1 Present address: Institute of Physiology, Department of Biomedicine Pharmazentrum/Biozentrum, University of Basel, Klingelbergstrasse 50/70, CH-4056 Basel, Switzerland
2 Present address: Institute for Immunology, University Medical Center Hamburg-Eppendorf, Martinistraße 52, D-20246 Hamburg, Germany
3 Max Planck Institute for Infection Biology, Department of Immunology, Charitéplatz 1, Berlin, 10117 Germany

Correspondence to: Correspondence to: S. H. E. Kaufmann; E-mail: kaufmann{at}mpiib-berlin.mpg.de

IFN{gamma} is critical for host defence against various food-borne pathogens including Salmonella enterica and Listeria monocytogenes, the causative agents of salmonellosis and listeriosis, respectively. We investigated the impact of regional IFN{gamma} expression at the intestinal epithelial barrier on host invasion by salmonellae and listeriae following oral challenge. Transgenic mice (IFN{gamma}-gut), generated on an IFN{gamma} knock-out (KO) background, selectively expressed IFN{gamma} in the gut driven by the modified liver fatty acid-binding protein (Fabpl4x at –132) promoter. Infections with attenuated S. enterica Typhimurium or with L. monocytogenes did not differ significantly in IFN{gamma}-KO, IFN{gamma}-gut and wild-type mice. Further, Listeria-specific CD4+ and CD8+ T cells were not altered in IFN{gamma}-gut mice.

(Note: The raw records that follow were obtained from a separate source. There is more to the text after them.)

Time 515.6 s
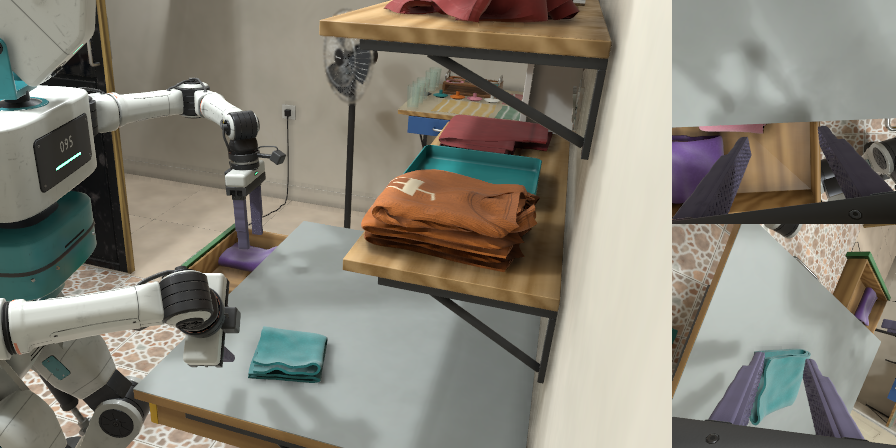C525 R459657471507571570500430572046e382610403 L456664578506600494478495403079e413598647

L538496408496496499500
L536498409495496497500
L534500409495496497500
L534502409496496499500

Thus, this model indicates that local IFN{gamma} expression by non-immunological cells in the distal part of the small intestine, caecum and colon is insufficient for prevention of gut penetration by S. enterica Typhimurium and L. monocytogenes.

Keywords: listeriae, salmonellae, transgenic


Transmitting editor: S. Koyasu

Received 18 December 2006, accepted 8 June 2007.